Ethereum Surges 21% Amid Trump's Tariff Pause
Ethereum has recently shown a significant rebound, rising 21% from its low of $1,380 following a week of intense selling pressure. This rally was triggered by a major geopolitical development: the announcement by US President Donald Trump of a 90-day pause on reciprocal tariffs for all countries except China, which now faces a steep 145% tariff. This news injected a wave of optimism across global markets, with Ethereum being one of the top beneficiaries.
Despite this bullish recovery, Ethereum remains below critical resistance levels, and the broader price structure continues to form a consolidation pattern. The market is now awaiting confirmation of whether this rebound will evolve into a full reversal or simply a relief rally amid continued macroeconomic uncertainty.
Crypto analyst Ali Martinez shared a technical chart highlighting that Ethereum is currently consolidating within a symmetrical triangle on the hourly chart. According to Martinez, this pattern typically signals an imminent breakout, and if Ethereum breaks upward, it could trigger a 17% move to the upside.
Ethereum is trading at a pivotal resistance level that could determine the next major move in the market. After rebounding 21% from its $1,380 low, Ethereum now sits just below key levels that, if reclaimed, could spark a broader recovery rally. Despite this strong bounce, macroeconomic tensions remain in focus, with ongoing uncertainty around US tariffs and foreign policy—especially the 145% tariff on China—keeping investors cautious.
The crypto market, like equities, continues to be shaped by global developments. While some analysts believe Ethereum has already priced in the worst of the downturn, others argue that the recent rally is only a temporary relief within the early stages of a broader bear market. The debate reflects the current state of sentiment: mixed and driven more by short-term reactions than long-term conviction.
From a technical standpoint, Ethereum may be setting up for a decisive move. According to Martinez, Ethereum is currently consolidating within a symmetrical triangle on the hourly chart. This pattern often precedes a breakout, and Martinez suggests that a 17% move could follow.
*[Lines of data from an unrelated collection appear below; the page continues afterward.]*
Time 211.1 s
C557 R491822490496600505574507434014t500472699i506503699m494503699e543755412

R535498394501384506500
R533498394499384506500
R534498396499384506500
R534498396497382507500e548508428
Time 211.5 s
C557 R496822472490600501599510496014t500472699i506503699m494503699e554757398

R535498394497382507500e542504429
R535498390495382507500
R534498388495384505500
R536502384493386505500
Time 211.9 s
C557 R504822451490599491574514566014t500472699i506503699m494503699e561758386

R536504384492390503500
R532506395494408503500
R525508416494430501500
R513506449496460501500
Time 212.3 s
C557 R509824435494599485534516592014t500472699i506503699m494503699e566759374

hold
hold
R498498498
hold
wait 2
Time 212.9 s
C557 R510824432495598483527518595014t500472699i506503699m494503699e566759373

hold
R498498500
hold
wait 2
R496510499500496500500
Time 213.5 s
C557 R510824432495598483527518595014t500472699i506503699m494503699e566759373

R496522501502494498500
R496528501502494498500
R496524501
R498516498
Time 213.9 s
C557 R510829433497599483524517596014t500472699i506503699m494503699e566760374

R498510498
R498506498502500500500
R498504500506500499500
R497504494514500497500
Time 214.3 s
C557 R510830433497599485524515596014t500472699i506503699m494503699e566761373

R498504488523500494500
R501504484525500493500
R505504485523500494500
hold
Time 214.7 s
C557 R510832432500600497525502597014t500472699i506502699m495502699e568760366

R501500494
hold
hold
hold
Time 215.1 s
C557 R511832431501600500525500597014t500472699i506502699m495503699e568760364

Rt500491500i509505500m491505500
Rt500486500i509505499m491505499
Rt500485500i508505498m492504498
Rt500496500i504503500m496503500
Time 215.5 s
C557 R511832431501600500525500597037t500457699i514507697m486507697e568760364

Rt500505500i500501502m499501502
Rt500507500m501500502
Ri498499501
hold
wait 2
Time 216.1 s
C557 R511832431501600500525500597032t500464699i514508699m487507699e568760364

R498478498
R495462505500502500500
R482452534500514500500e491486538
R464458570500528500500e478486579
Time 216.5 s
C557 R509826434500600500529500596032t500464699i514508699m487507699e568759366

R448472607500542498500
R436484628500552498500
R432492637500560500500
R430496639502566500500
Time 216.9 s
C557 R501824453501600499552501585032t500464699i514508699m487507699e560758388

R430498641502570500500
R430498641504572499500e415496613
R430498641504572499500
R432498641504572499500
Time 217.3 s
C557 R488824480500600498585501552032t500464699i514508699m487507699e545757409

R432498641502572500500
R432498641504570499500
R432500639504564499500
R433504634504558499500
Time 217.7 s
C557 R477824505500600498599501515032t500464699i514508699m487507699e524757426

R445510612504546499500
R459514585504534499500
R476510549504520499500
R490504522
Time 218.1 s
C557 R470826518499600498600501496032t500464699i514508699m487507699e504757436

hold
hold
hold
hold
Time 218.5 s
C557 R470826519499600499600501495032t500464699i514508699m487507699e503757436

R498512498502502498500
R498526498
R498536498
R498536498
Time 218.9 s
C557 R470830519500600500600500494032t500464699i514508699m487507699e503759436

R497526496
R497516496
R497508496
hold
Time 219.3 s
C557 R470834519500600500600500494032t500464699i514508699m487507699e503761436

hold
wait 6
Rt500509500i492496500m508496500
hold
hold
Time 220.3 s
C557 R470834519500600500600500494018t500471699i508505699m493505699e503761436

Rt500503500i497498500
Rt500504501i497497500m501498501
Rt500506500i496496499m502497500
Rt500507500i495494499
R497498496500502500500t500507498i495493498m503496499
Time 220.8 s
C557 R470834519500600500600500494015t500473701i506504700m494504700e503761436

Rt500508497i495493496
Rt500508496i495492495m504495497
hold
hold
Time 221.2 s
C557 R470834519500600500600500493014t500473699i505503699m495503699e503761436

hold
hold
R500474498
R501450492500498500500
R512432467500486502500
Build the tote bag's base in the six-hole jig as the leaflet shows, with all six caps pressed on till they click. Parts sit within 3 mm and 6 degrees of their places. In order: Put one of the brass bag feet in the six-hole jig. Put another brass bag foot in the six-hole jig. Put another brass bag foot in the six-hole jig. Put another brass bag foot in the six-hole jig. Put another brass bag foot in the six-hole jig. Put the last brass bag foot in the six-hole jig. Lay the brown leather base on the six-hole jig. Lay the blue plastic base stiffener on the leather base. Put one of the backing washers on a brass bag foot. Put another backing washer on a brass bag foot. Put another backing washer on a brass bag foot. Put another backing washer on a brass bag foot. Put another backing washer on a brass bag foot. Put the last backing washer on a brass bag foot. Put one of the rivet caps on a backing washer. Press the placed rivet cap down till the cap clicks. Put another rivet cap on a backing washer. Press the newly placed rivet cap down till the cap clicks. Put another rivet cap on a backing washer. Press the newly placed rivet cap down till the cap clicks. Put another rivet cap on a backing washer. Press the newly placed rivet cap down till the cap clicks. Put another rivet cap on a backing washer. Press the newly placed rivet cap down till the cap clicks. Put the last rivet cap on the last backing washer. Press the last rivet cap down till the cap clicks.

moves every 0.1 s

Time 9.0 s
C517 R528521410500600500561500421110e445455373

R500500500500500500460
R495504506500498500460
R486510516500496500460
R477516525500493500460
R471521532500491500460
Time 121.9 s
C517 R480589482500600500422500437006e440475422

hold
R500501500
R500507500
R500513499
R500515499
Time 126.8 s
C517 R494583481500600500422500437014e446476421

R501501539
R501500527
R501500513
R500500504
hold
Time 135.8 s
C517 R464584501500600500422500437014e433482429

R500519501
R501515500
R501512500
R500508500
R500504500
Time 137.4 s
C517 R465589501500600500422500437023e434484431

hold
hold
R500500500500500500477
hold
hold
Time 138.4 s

If Ethereum breaks to the upside, it could push the price back toward the $2,000 level—a psychological and technical milestone for the asset.
For now, all eyes are on whether bulls can maintain momentum and breach the upper trendline of the triangle. A strong breakout could signal a shift in the broader market narrative, transforming current consolidation into the foundation for a sustained rally. Still, given the unstable macro environment, traders remain cautious, watching for confirmation before fully committing to a bullish thesis.
Ethereum is trading at $1,670 after briefly setting a fresh 4-hour high around $1,691—slightly above the previous peak. This minor breakout signals that bullish momentum is building, but it remains fragile. To confirm a full reversal and begin a true recovery rally, Ethereum must reclaim the $1,875 level, which aligns with both the 4-hour 200-day moving average (MA) and the exponential moving average (EMA).
These indicators have acted as strong dynamic resistance throughout Ethereum’s recent downtrend, and only a decisive break above them would validate bullish control and potentially trigger a surge back toward the $2,000 level. A move past $1,875 would also indicate a shift in short-term market structure, giving bulls the confidence needed to drive higher highs.
However, if Ethereum fails to push through this critical resistance zone, the asset risks returning to lower demand levels. A rejection at these moving averages could send Ethereum back to $1,500 or even lower, especially if broader market sentiment deteriorates. With macroeconomic uncertainty and tariff-related volatility still looming, bulls need to act fast—or risk losing the progress made during this recovery attempt. For now, all eyes are on the $1,875 threshold.